1: Bell Laboratories, Alcatel-Lucent, 600-700 Mountain Avenue, Murray Hill, NJ 07974, USA

qi.yang@alcatel-lucent.com qy@ee.unimelb.edu.au

2: Bell Laboratories, Alcatel-Lucent, 791 Holmdel-Keyport Road, Holmdel, NJ 07733, USA 3: National ICT Australia and ARC Special Research Centre for Ultra-Broadband Information Networks, Department of Electrical and Electronic Engineering, The University of Melbourne, VIC 3010, Australia

**Abstract**: We review the progresses made towards real-time implementation of optical OFDM, with emphasis on the needed digital signal processing (DSP). Various OFDM procedures and algorithms are discussed in the context of DSP-efficiency and resource requirement. ©2010 Optical Society of America

OCIS codes: (060.1660) Coherent communications; (060.2330) Fiber optics communication.

## 1. Introduction

Recently we have witnessed dramatic surge of interest in orthogonal frequency-division multiplexing (OFDM) within optical communication community [1-3]. Since the concept of coherent optical OFDM (CO-OFDM) was introduced in [1], the demonstrated line rate has rapidly advanced to 100 Gb/s [4-6] and most recently to 1 Tb/s [7-8] for transmission beyond hundred of kilometers of standard single-mode fiber (SSMF). Due to its high spectral efficiency, robustness against channel dispersion, low computation complexity and adaptive bandwidth granularity, CO-OFDM has been considered as one of the attractive candidates for the future long-haul transport. However, most of the published CO-OFDM experiments are based on off-line processing [4-8], which lags behind single-carrier counterpart where a real-time transceiver operating at 40 Gb/s based on CMOS ASIC has been reported [11]. More importantly, OFDM is based on symbol and frame structure, and the required digital signal processing (DSP), needed for OFDM procedures such as window synchronization and channel estimation, remains a challenge for real-time implementation. Among many demonstrated algorithms, only a few can be practically realized due to various limitations associated with digital signal processor capability. It is thus essential to investigate efficient and realistic algorithms for real-time CO-OFDM implementation.
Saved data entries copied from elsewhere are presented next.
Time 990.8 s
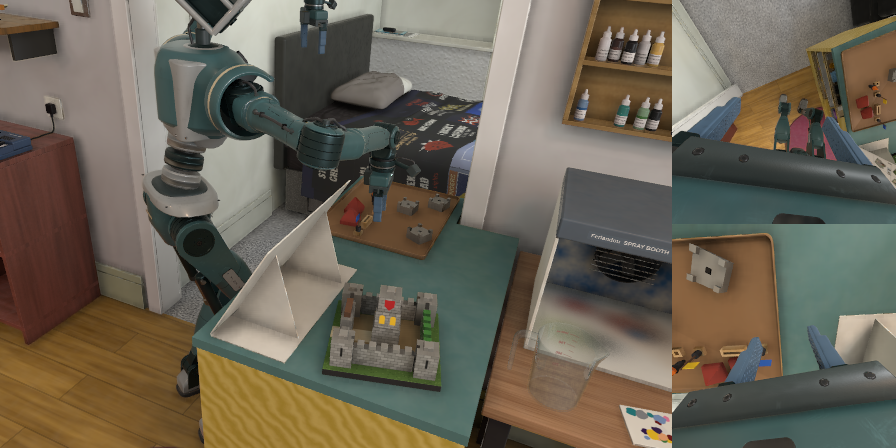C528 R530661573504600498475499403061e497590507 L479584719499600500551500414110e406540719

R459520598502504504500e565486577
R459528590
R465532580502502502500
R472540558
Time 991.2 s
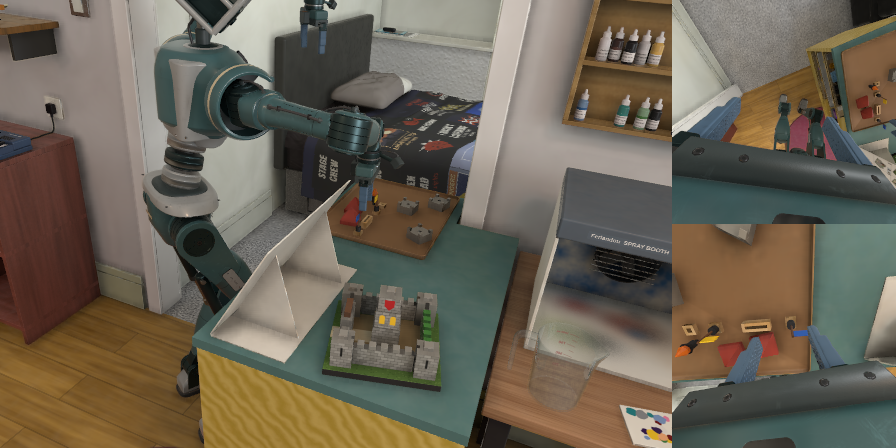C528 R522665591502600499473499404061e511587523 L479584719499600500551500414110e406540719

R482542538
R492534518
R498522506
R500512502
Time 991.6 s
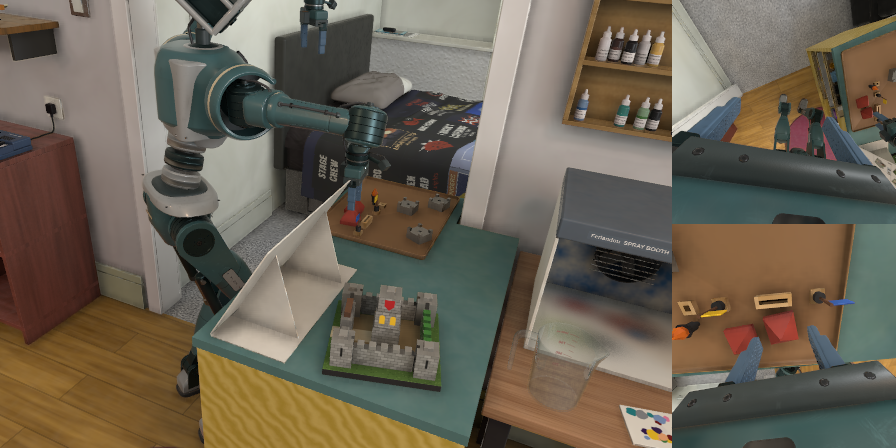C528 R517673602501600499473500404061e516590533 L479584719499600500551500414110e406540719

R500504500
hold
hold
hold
In the last few years, a number of real-time reception of single-carrier transmissions were demonstrated [9-11]. Very recently, a few research groups published the real-time optical OFDM transmitter/receiver demonstrations with multi-gigabit-per-second data rate [12-16]. In this paper, we review the design of key DSP modules needed for the real-time reception of a CO-OFDM signal using high-speed analog-to-digital convertors (ADC) and field-programmable gate array (FPGA). Additionally, we investigate some important factors for real-time coherent receiver implementation, such as bit-resolution and DSP resource usage.
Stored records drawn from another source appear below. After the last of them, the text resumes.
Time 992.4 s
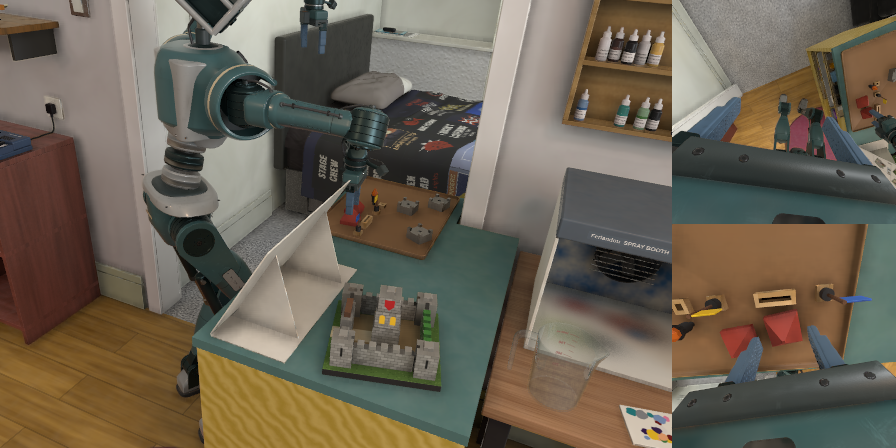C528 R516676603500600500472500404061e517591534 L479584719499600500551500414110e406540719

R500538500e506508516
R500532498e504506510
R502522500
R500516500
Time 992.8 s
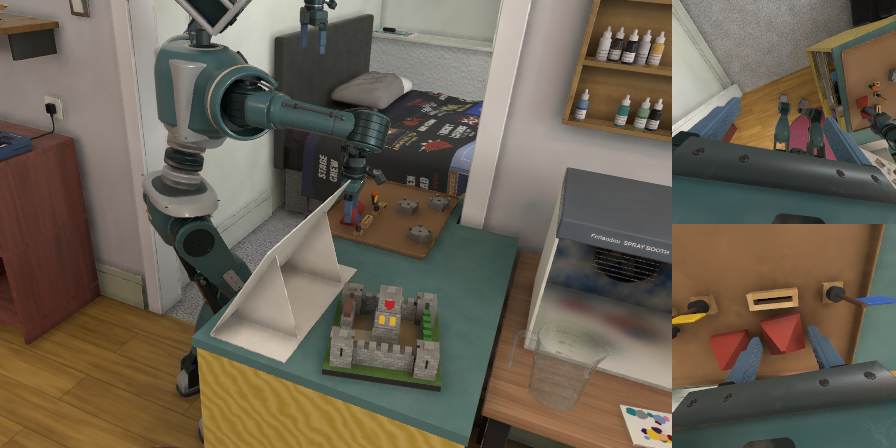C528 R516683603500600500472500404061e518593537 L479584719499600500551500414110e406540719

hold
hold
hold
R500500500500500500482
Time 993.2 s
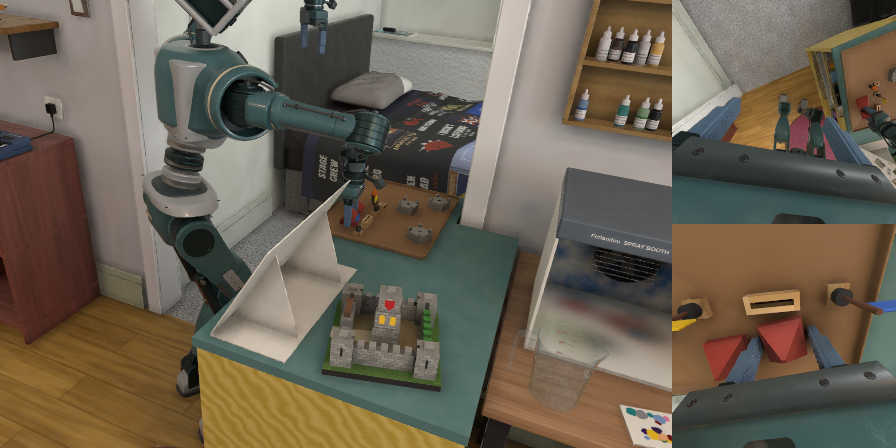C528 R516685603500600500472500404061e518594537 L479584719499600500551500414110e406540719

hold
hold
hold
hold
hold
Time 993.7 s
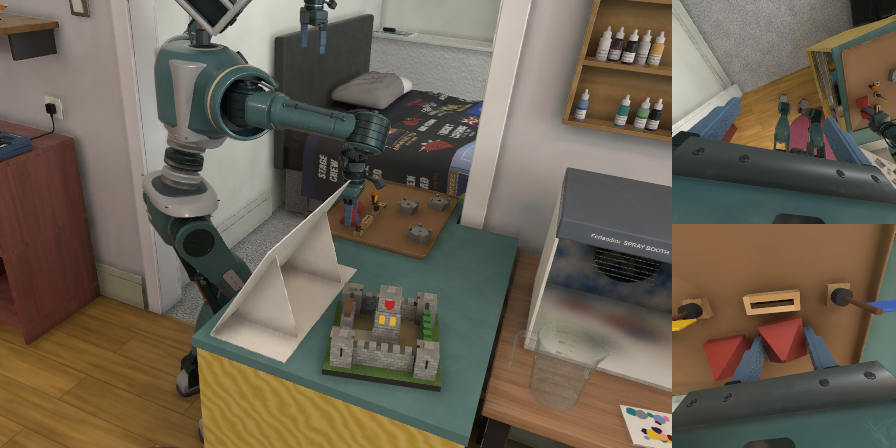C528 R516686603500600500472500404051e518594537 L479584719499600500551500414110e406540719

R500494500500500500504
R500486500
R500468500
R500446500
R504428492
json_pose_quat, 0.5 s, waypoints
# 2. Real-time coherent optical OFDM receiver structure

Fig.1. Real-time polarization-diversity coherent receiver.

LO: local osillator, SE PD&TIA: single-ended photodiodes with transimpedance amplifiers. FE/C: frequency estimation and compensation. CE/C: channel estimation and compensation. PE/C: phase estimation and compensation. SD: symbol decision.
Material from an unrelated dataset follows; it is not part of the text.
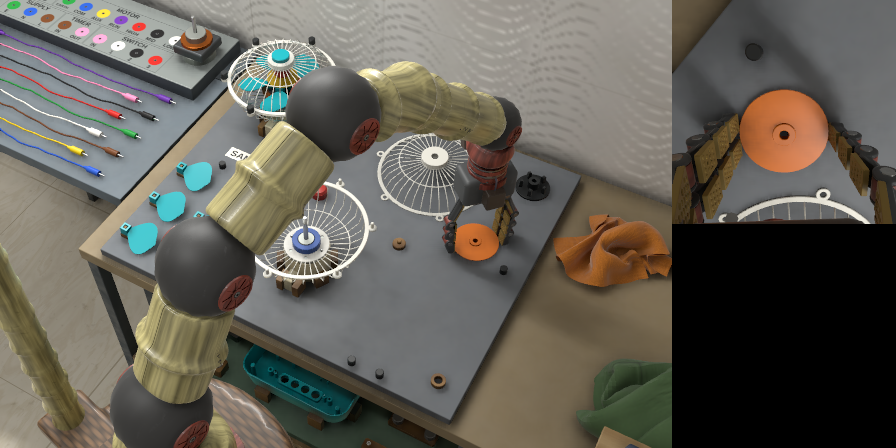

Figure 1 shows a generic architecture for a real-time reception of a CO-OFDM signal, incorporating polarization-diversity coherent receiver front end followed by an FPGA-based back end. The polarization-division multiplexed (PDM) CO-OFDM signal is split into two branches with a polarization beam splitter. Then each branch is combined with a local oscillator (LO) laser in an optical 90-degree hybrid for I/Q separation. The I/Q signals are then detected by photodiodes. After sampling with ADCs, the digitized I/Q signals are then fed to a FPGA through well matched cables with high-speed signaling standard, for instance,

### OMS6.pdf

low-voltage-differential-signaling (LVDS). The digital signal processing unit (DSPU) then processes the CO-OFDM signal, involving seven major procedures: (1) OFDM window synchronization; (2) OFDM symbol re-arrangement; (3) frequency offset estimation; (4) fast Fourier transform (FFT); (5) channel estimation; (6) phase estimation; (7) constellation reconstruction and symbol decision. For direct detection optical OFDM, (3) and (6) can be omitted [14].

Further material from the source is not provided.